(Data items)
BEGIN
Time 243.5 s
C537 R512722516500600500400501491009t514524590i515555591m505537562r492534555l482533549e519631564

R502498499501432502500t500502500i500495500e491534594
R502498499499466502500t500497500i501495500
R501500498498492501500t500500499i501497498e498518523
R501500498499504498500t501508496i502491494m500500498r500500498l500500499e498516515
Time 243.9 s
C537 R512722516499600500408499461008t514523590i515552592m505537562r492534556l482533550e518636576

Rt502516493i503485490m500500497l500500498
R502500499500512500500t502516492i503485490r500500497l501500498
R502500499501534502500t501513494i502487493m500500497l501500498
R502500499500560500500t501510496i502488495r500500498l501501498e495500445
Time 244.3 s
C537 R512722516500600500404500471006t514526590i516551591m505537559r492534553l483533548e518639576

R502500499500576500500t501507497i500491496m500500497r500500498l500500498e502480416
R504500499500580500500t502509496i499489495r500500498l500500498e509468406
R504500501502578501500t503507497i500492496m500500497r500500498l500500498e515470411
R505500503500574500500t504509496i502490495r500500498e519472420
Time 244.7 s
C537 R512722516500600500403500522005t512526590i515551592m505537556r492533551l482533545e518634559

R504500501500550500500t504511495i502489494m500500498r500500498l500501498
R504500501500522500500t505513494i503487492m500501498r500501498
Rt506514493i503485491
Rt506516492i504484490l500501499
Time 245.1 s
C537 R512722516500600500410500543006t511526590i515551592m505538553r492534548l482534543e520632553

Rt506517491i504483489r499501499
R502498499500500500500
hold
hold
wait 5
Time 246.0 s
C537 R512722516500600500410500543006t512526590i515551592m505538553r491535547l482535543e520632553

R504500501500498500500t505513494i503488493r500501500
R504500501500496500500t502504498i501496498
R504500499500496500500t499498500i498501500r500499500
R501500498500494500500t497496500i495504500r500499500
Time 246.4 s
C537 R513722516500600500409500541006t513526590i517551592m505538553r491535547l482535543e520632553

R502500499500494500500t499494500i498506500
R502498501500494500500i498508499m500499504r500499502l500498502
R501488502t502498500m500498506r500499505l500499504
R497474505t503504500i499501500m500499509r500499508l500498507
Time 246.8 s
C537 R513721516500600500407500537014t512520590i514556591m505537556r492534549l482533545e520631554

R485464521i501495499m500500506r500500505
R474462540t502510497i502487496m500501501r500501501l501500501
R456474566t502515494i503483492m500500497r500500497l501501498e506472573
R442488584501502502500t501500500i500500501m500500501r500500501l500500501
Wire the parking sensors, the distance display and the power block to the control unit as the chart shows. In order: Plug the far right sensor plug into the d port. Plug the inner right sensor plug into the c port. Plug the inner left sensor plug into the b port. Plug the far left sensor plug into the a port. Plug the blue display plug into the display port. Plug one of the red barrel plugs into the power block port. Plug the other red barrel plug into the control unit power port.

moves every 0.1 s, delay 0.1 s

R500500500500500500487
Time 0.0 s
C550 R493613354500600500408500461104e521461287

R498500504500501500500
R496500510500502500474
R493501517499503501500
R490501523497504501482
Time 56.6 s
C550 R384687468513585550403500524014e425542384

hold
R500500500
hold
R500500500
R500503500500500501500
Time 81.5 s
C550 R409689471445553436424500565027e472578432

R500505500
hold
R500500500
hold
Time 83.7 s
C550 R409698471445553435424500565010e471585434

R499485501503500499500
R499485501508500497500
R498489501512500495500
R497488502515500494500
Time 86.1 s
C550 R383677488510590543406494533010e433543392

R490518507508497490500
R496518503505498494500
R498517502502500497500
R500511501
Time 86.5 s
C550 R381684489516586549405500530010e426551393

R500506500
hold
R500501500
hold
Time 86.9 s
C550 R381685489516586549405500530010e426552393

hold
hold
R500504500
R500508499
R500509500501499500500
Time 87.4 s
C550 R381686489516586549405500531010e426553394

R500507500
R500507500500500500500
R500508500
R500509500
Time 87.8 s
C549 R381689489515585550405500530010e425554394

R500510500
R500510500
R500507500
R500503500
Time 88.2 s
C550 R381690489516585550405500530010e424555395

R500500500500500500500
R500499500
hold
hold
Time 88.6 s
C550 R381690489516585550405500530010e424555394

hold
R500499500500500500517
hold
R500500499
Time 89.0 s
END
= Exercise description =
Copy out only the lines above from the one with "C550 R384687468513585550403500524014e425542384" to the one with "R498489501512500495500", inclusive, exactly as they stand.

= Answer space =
C550 R384687468513585550403500524014e425542384

hold
R500500500
hold
R500500500
R500503500500500501500
Time 81.5 s
C550 R409689471445553436424500565027e472578432

R500505500
hold
R500500500
hold
Time 83.7 s
C550 R409698471445553435424500565010e471585434

R499485501503500499500
R499485501508500497500
R498489501512500495500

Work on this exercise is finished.